= The Journey of the Lost Boys =

The Journey of the Lost Boys (2005) is a non-fiction book by Joan Hecht about The Lost Boys of Sudan. "The Lost Boys"are a group of young children who became separated from their parents due to civil war in their homeland. With little food and water and no protection from wild animals and enemy soldiers that stalked them night and day, these children banded together walking over a thousand miles across the wilds of Africa in search of safe refuge.

The Journey of the Lost Boys is a chronological timeline of the epic journey taken by these children, beginning in their rural villages of Southern Sudan and arrival as young men in the United States.
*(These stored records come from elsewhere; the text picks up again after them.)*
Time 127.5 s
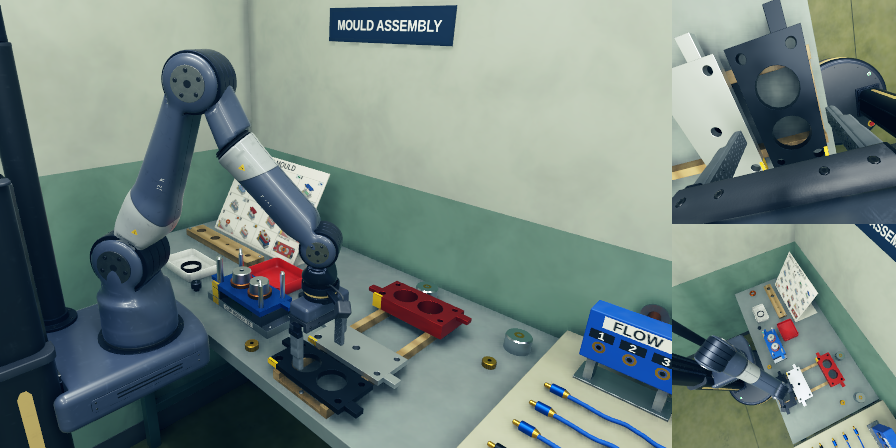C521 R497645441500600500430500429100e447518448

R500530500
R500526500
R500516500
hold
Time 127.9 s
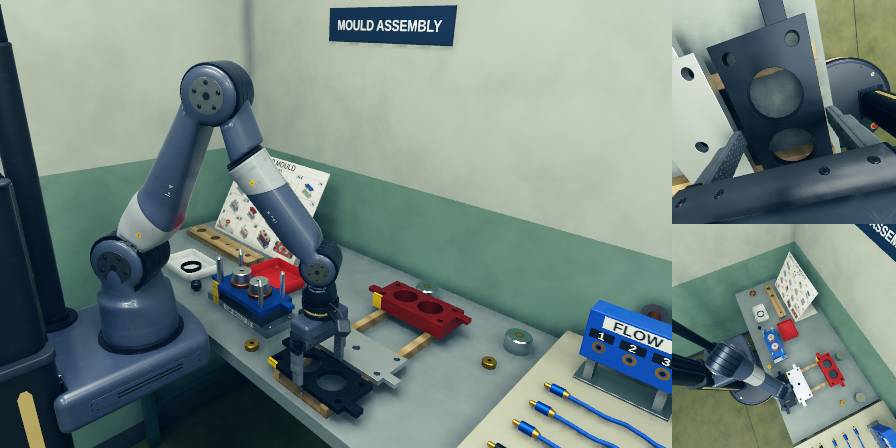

Narrated by Joan Hecht based on the experiences of the Lost Boys, one of their American mentors, whom they lovingly call "mom" or "Mama Joan;" it is a compelling story of courage, faith, and the sheer determination to survive by a group of young orphaned boys called "The Lost Boys of Sudan". Because of Ms.Hecht's personal relationship with the "Lost Boys", she is able to portray their story intimately. In addition to Hecht's extensive research regarding the political and historical events surrounding the civil war between the North and South, are the heart-rending personal stories, photos and drawings of the boys themselves.

The book took "first place in education" at the Promoting Outstanding Writers (POW) International Book Awards, earning Ms. Hecht the title "2005 Author of the Year".

In the summer of 2004, Ms. Hecht founded the "Alliance for the Lost Boys of Sudan" a non- profit foundation, which assists with the medical and educational needs of Lost Boys and their Lost Boys, their families, and communities in the United States and Africa.